The Bayesian Case for the Resurrection
What do the probabilities actually say when you run the numbers yourself?
How to use this guide
This guide is built for a 45-60 minute small-group conversation about "The Bayesian Case for the Resurrection." Open with prayer, read the framing aloud, and use the questions below to surface what people actually think before you walk through the case. Aim for honest engagement over consensus.
Facilitator tips
- Read the lesson before the meeting; you do not need to be an expert, just a guide.
- Resist the urge to fill silence. The best discussions follow long pauses.
- When someone raises an objection you cannot answer, write it down and follow up next week.
- Close with a single takeaway from each member, not a doctrinal summary.
What we're studying
Skeptics often object: "No amount of evidence can overcome the low prior for a miracle." Bayesian analysis lets us test that claim rigorously. By assigning probabilities for each piece of evidence on two hypotheses — Resurrection and No-Resurrection — and multiplying the resulting Bayes factors, we can see for ourselves whether the evidence is strong enough to overcome a low prior. The interactive calculator below lets you pick your own numbers.
The case in brief
Timothy and Lydia McGrew's landmark chapter in The Blackwell Companion to Natural Theology applies Bayesian reasoning to the resurrection. For each minimal fact (empty tomb, group appearances, Paul's conversion, James's conversion, early creed, willingness to die), the likelihood on Resurrection vastly exceeds the likelihood on No-Resurrection. When these Bayes factors multiply, the cumulative factor reaches the order of 10^40 or higher — overwhelming even extraordinarily low priors. You do not need to accept their specific numbers; even with conservative values the conclusion is robust. The calculator on this page lets you test that claim yourself. Enter your prior, adjust each likelihood, and watch the posterior update in real time.
Argument structure
Conclusion: Given the evidence, a rational posterior probability for the resurrection is decisively high, even from a very low prior.

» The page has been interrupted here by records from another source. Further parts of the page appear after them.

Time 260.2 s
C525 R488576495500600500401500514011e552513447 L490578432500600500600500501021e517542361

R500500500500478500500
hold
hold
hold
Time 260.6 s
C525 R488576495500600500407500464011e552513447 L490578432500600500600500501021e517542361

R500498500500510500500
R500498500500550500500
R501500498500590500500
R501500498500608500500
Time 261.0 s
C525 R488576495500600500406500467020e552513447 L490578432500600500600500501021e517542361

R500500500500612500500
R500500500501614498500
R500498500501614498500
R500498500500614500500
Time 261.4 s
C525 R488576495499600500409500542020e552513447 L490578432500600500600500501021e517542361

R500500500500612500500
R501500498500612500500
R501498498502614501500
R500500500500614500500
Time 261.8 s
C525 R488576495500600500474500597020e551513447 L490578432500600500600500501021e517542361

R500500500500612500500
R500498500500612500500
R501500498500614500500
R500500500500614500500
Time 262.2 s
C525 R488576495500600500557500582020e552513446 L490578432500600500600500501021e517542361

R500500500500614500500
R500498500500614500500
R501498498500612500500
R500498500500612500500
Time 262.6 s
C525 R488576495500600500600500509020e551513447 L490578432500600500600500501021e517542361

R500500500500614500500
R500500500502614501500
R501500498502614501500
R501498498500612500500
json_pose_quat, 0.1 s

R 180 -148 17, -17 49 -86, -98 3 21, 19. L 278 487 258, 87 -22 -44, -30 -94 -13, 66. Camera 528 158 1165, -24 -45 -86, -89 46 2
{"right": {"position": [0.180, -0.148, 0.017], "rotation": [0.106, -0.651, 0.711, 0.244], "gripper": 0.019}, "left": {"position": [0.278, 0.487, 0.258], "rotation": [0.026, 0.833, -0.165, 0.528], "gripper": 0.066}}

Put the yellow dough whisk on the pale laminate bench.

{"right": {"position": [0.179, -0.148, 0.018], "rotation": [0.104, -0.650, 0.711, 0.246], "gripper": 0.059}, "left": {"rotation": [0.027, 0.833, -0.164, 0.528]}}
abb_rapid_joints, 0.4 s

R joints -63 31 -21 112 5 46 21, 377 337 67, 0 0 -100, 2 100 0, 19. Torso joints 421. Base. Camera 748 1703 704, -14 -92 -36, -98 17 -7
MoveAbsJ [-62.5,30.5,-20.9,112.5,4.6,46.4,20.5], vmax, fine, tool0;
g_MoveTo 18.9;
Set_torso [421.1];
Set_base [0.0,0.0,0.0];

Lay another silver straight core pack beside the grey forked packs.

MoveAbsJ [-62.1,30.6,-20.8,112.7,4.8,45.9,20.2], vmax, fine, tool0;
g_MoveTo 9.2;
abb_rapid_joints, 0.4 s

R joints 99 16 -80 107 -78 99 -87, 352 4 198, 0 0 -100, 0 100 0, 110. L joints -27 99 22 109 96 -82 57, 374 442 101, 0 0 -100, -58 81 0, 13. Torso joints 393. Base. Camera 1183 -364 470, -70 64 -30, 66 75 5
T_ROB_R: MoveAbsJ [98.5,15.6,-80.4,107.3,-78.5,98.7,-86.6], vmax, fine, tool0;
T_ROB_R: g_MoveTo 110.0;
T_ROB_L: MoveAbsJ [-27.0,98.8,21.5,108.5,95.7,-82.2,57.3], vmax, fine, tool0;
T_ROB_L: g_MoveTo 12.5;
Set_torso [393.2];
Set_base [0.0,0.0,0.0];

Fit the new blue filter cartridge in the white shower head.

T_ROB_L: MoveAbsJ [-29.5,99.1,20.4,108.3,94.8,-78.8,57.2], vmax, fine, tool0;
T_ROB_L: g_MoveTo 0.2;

- Bayes' theorem describes how any rational agent should update beliefs on evidence.
- Each minimal fact is much more expected on Resurrection than on No-Resurrection.
- When Bayes factors multiply, they grow quickly.
- The cumulative Bayes factor overwhelms any plausibly-low prior.
What if someone says...
"Bayesian reasoning gives the illusion of precision with subjective numbers."
Any reasoning with uncertain evidence depends on estimates. Bayesianism makes the dependencies explicit and lets us see which inputs would have to change to flip the conclusion.
"You are stacking the deck with favorable likelihoods."
The calculator gives you the dials. Drop P(evidence | R) to 0.5 and raise P(evidence | ~R) to 0.3 across the board and the cumulative Bayes factor still outruns a 1-in-10,000 prior.
"A posterior close to 1 is implausible for any historical claim."
Bayesianism tracks what your beliefs should be given the evidence. If many independent lines all point the same direction, a high posterior is the rational response.
Discussion questions
- What prior would you honestly start with, and why?
- Which of the evidence likelihoods in the calculator would you push back on? By how much?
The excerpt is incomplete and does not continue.